这些人可以说是在武胜军决定调防的时候才当兵吃粮的,至于背景北方的有一些,南方的有一些,真要算起来,实际上都是依托家里的余荫恩补为官,他们的部下多也是在去年一直以来就存在的难民里选拔出来的。
单从背景来说,这些人真没几个把杜聪放在眼里。
因此此时说起话来,也是不留余地。
个中有几个北方过来的,听着身旁这些人的污言秽语,心里极度不屑。不过是碍于在人家的地盘上,暂且不想惹麻烦而已。
与这些二世祖不同,同样是在军营。王凝搬了把小椅子坐在马棚前,有一搭没一搭的看着城墙上巡视的官兵,竟是像看戏一般分外入迷。

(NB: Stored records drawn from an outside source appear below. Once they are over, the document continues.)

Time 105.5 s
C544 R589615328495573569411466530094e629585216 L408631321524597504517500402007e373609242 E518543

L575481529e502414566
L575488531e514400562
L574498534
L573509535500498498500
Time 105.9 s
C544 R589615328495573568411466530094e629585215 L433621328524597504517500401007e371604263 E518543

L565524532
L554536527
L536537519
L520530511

刘世芳趴在后方的枯草上,也许是身上的痛楚太过剧烈,哪怕喝了不少酒,他迟迟没有睡过去。也许是实在想不明白眼前这个人为什么能够无聊到这种地步,因此他也无聊的盯着对方,类似于赌气,他硬是要看看对方能够坚持多久。
王凝不知道刘世芳的心思,他确实很无聊,心里想着一些事情,分析着一些可能的东西,他分外出神。

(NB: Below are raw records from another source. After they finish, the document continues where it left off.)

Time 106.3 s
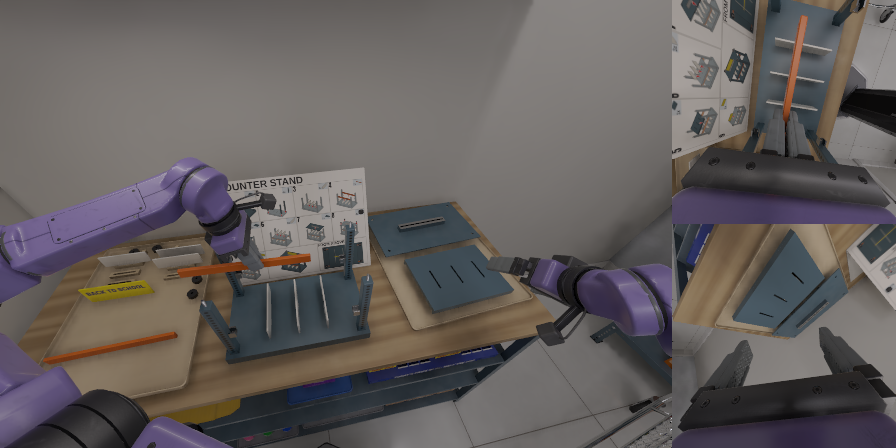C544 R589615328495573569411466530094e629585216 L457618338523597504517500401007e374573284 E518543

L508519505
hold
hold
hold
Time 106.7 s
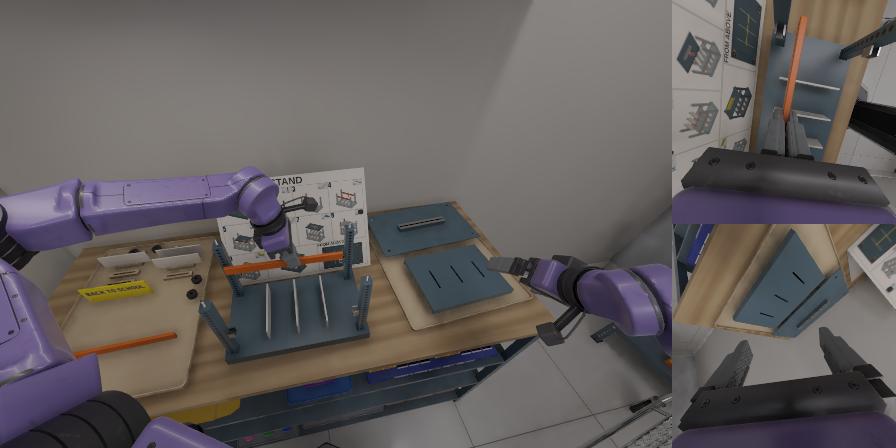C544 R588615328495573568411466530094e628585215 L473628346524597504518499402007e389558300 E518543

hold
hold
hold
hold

他倒也不忙着脱身,反而打算趁机会会躲在背后的那些人,他一直在找一个切入点,眼下发生的一切对他来说都很凌乱,唯一能够入手的点在闵行知那里,奈何闵行知顾忌着什么,丝毫没有跟他通气的想法。他也只好另寻突破口了。
至于刘世芳提起的那位齐家二少爷,他一时半会不想去打扰,毕竟很容易引起某些人的注意,那时候上钩的鱼儿太小,也就没得玩了。
王凝想来想去,无奈的叹了一声,后方刘世芳嘿然一笑:“想到什么了?”
王凝看着他,瞪了过去:“想到是时候多读几本书了。”
他由衷的说了这么一句,却叫刘世芳不知所措了,片刻后刘世芳一声哂笑:“想不通就不要想了,人活着,总要留些烦恼给明天,至于当下,当然怎样快活怎样过。”
王凝赞同的点点头。
刘世芳又道:“只恨未曾长在帝王家。”
王凝闻声看了过去,刘世芳嘛痛苦遗憾的表情毫不作伪。他凑了上去,在旁边抱膝蹲了下来,眨巴着眼睛问道:“帝王家真就有你说的那么好?”
刘世芳惊讶的看着王凝,诧异万分:“难道不好?”
“怎么就好了?”
刘世芳道:“最起码吃喝不愁,心情好出去溜溜,调戏调戏良家妇女,心情不好……还是出去调戏调戏良家妇女,这等日子,你莫非觉得不好?”